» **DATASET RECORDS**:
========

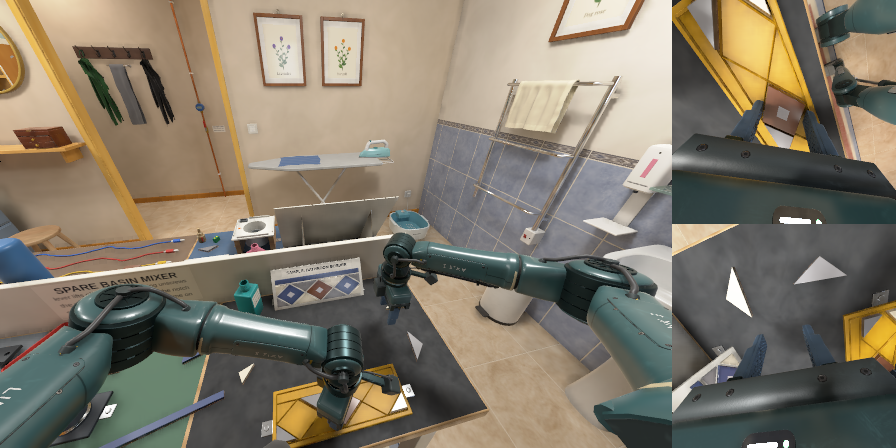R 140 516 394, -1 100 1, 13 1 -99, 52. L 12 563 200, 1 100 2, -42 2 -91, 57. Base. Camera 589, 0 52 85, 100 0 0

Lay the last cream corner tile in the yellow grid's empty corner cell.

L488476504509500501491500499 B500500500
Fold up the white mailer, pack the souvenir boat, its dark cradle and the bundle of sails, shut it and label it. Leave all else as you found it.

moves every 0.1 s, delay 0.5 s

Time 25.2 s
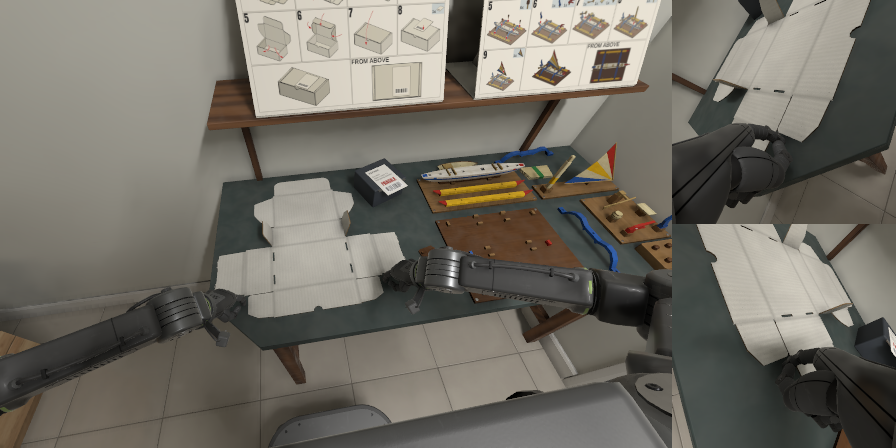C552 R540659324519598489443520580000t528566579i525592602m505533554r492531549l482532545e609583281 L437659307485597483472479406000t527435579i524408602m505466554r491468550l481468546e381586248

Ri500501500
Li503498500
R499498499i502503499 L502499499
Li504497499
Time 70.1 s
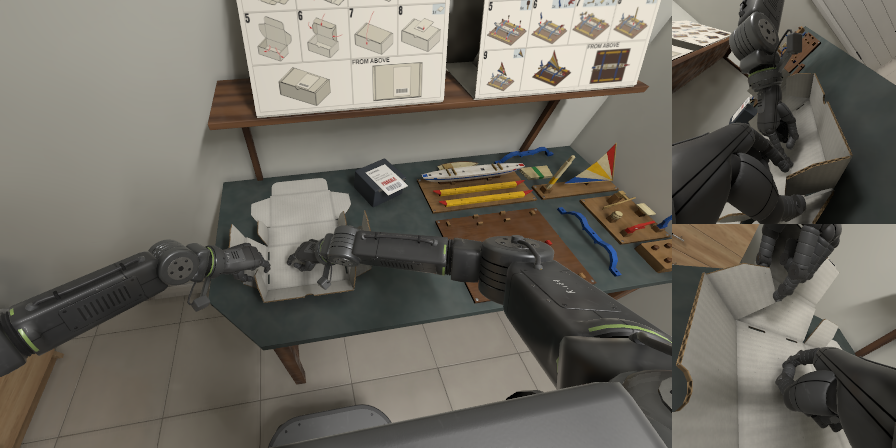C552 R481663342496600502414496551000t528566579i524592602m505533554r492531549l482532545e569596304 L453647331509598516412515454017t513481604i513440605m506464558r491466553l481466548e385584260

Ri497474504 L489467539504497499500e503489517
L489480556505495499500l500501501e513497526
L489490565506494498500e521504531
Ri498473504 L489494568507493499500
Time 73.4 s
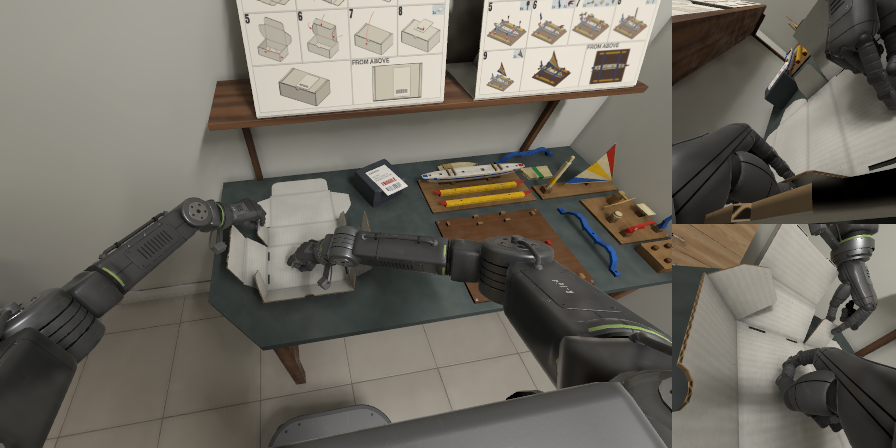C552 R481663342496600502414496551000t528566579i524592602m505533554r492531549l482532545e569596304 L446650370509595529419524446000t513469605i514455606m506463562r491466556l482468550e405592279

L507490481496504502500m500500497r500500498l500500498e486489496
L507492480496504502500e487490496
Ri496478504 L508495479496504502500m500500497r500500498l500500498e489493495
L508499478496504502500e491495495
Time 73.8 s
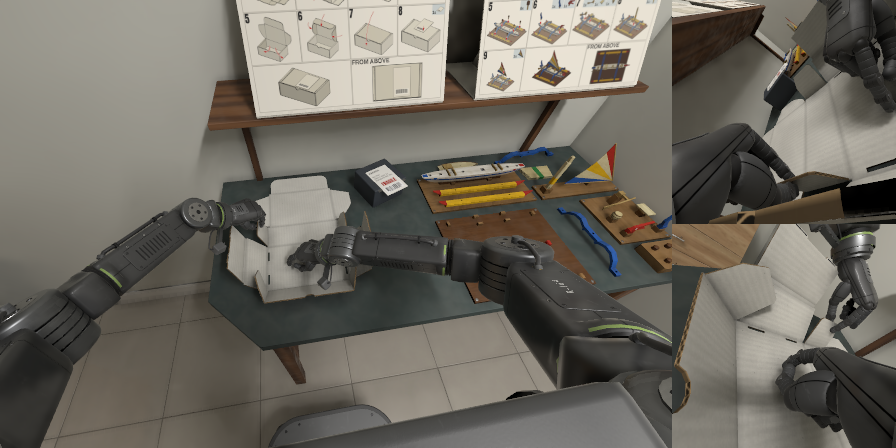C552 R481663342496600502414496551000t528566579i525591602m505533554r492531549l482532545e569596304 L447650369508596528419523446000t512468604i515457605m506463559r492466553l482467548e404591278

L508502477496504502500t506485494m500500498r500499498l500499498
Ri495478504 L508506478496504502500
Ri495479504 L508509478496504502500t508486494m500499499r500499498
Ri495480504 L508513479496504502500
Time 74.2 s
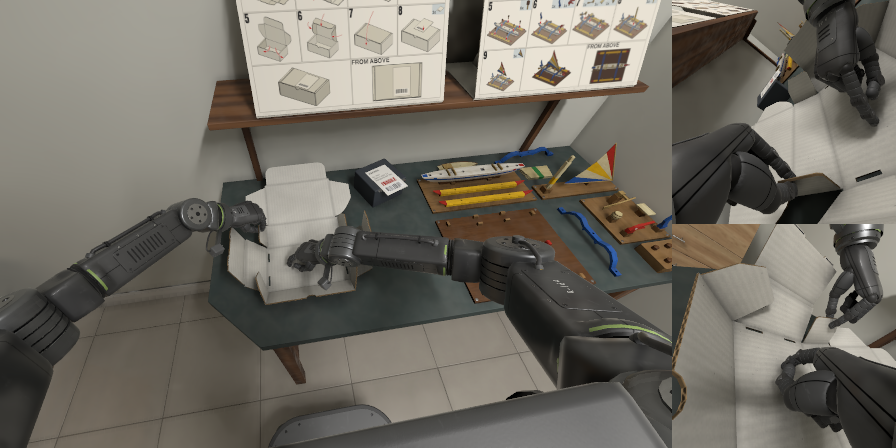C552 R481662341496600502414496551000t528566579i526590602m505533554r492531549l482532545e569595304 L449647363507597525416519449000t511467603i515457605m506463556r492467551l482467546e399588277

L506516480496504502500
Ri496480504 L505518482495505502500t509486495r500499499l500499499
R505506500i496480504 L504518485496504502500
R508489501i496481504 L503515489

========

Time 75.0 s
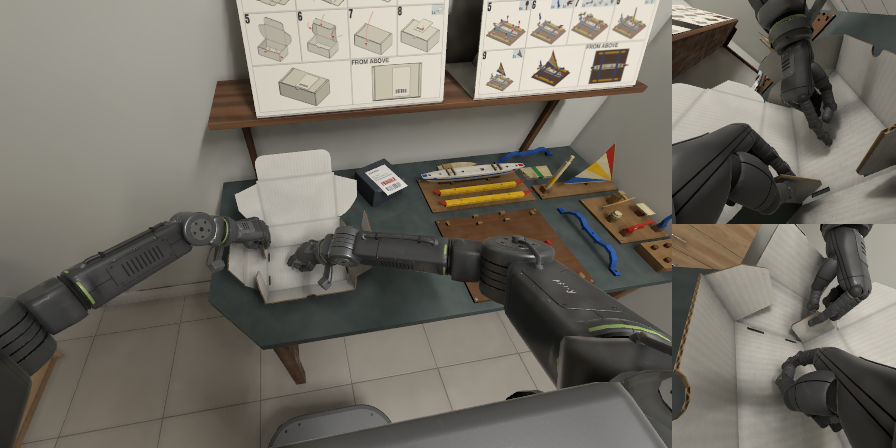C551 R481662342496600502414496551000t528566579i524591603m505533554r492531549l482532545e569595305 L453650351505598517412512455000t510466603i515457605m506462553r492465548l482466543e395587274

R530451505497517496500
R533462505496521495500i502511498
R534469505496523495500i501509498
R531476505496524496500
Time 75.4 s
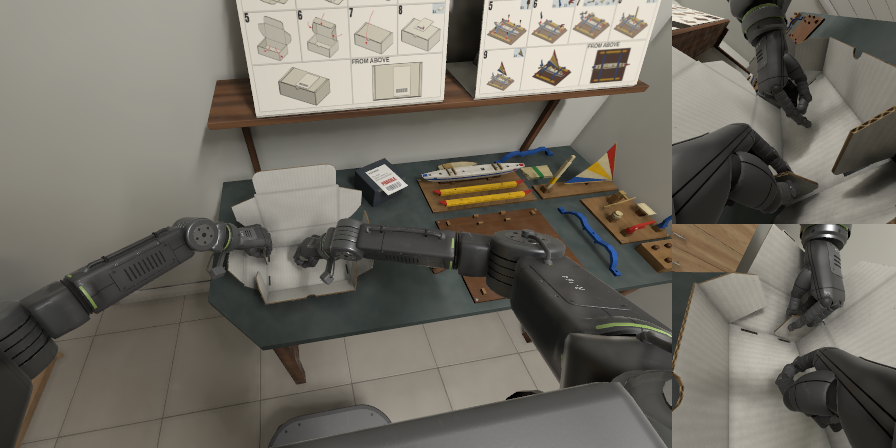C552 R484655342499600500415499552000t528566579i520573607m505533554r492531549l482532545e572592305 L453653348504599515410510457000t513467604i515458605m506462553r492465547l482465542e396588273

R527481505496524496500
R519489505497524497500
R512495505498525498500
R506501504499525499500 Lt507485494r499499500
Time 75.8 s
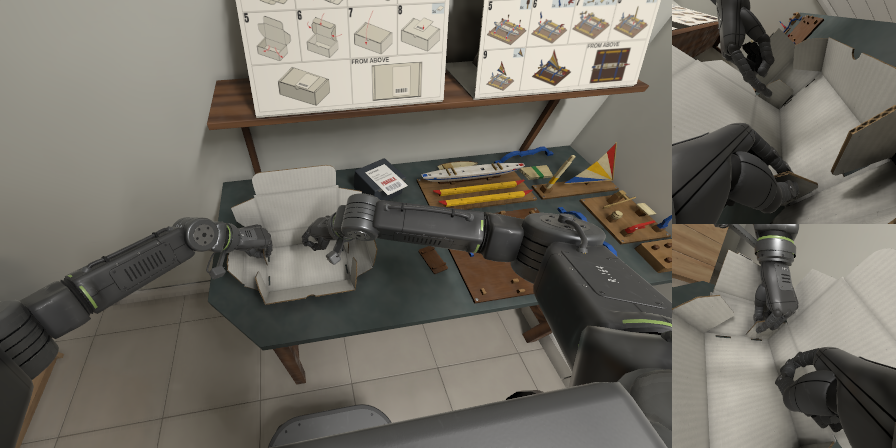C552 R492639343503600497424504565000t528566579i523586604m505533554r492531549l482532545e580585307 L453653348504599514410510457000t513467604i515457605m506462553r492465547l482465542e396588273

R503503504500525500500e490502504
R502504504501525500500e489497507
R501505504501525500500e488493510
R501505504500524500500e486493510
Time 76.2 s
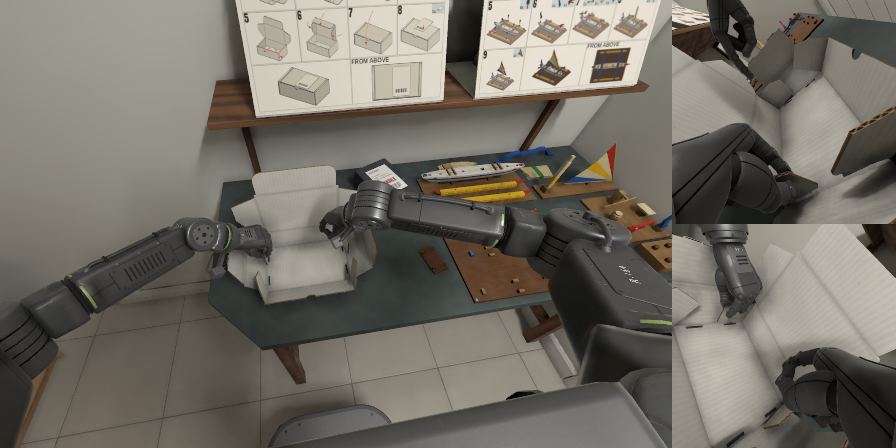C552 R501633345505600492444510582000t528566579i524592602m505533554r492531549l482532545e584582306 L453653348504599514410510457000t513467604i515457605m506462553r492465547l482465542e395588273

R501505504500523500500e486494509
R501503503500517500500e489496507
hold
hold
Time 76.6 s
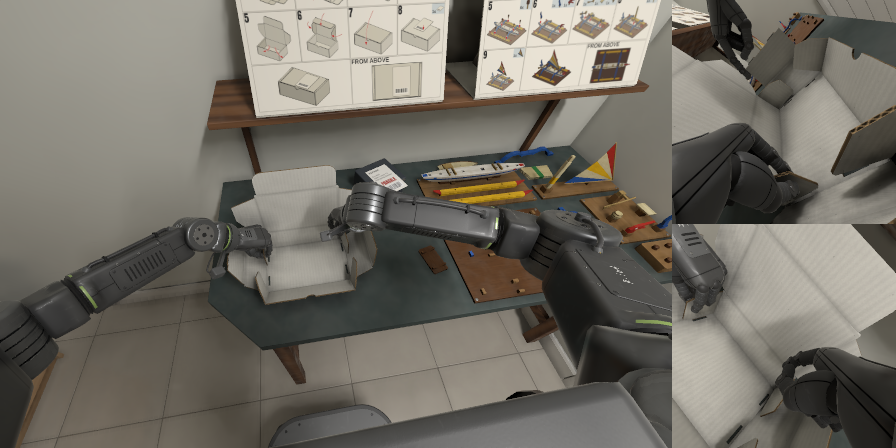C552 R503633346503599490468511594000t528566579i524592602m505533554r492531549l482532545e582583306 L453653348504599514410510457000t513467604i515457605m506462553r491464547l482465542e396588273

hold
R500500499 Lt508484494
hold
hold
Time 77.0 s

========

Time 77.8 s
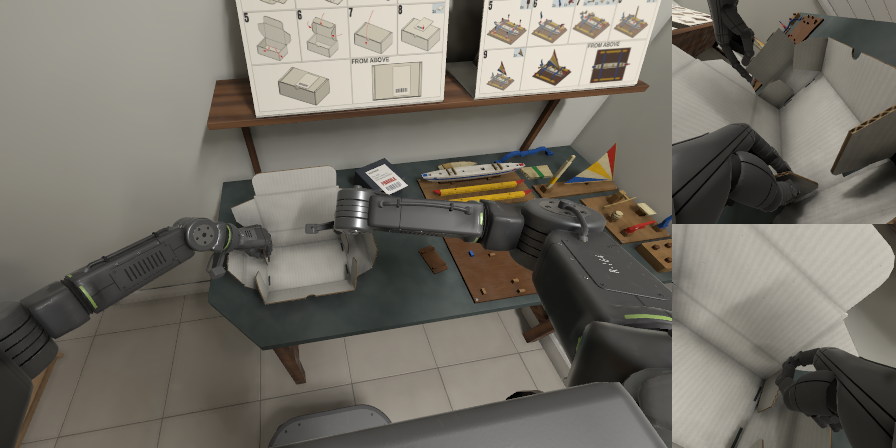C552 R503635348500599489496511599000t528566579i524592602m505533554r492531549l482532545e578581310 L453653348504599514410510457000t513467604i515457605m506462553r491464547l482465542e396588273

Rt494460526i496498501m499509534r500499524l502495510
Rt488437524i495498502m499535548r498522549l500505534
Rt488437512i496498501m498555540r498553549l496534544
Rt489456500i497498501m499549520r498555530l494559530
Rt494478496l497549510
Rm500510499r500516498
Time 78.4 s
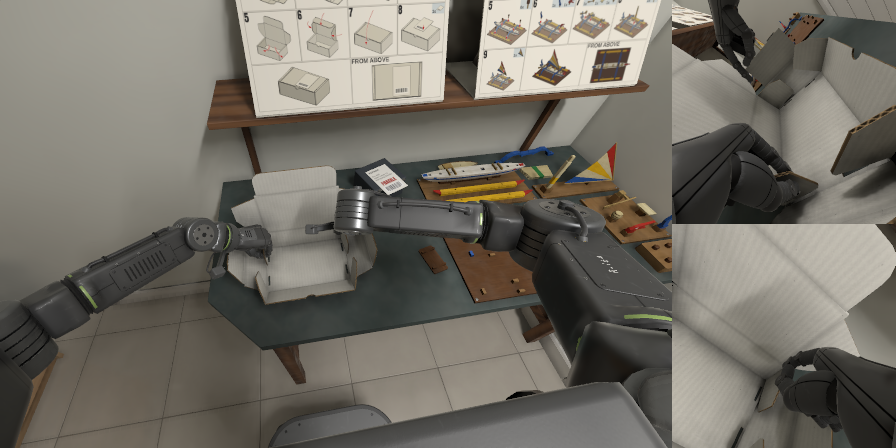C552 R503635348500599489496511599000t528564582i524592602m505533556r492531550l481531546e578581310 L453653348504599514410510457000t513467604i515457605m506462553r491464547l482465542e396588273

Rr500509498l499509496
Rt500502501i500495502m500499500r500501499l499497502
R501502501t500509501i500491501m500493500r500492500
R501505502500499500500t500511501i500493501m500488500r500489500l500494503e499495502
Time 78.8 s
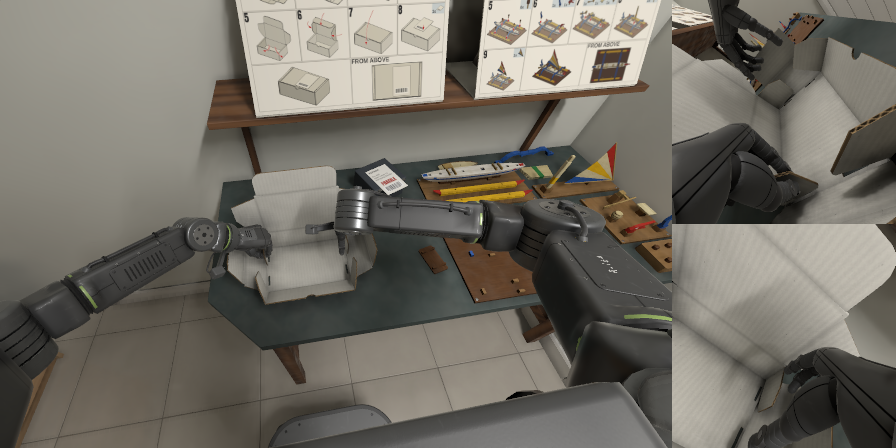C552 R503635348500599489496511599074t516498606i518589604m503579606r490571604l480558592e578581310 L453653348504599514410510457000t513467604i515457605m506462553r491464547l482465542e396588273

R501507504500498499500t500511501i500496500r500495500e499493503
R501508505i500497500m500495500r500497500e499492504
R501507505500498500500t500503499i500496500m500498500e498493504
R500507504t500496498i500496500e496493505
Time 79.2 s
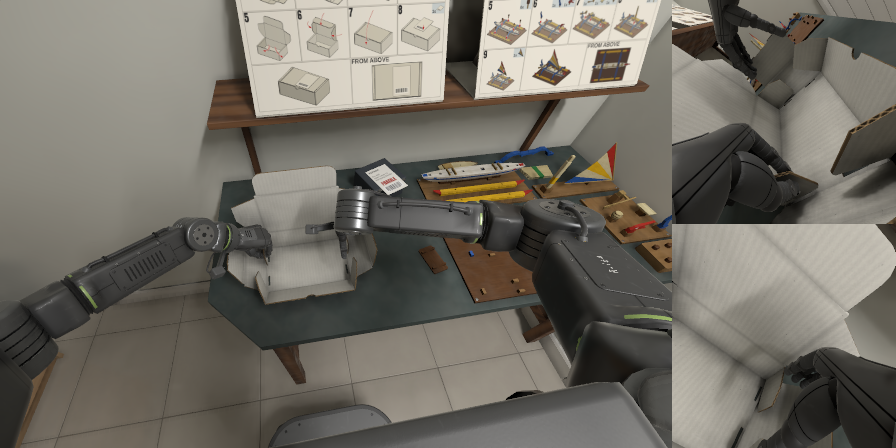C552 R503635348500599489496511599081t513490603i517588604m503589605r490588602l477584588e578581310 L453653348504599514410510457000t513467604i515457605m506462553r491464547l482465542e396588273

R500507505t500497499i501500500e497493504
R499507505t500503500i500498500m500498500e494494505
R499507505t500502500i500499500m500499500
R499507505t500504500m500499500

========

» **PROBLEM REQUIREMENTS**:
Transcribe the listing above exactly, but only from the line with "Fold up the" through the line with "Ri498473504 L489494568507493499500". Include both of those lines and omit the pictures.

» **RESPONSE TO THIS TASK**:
Fold up the white mailer, pack the souvenir boat, its dark cradle and the bundle of sails, shut it and label it. Leave all else as you found it.

moves every 0.1 s, delay 0.5 s

Time 25.2 s
C552 R540659324519598489443520580000t528566579i525592602m505533554r492531549l482532545e609583281 L437659307485597483472479406000t527435579i524408602m505466554r491468550l481468546e381586248

Ri500501500
Li503498500
R499498499i502503499 L502499499
Li504497499
Time 70.1 s
C552 R481663342496600502414496551000t528566579i524592602m505533554r492531549l482532545e569596304 L453647331509598516412515454017t513481604i513440605m506464558r491466553l481466548e385584260

Ri497474504 L489467539504497499500e503489517
L489480556505495499500l500501501e513497526
L489490565506494498500e521504531
Ri498473504 L489494568507493499500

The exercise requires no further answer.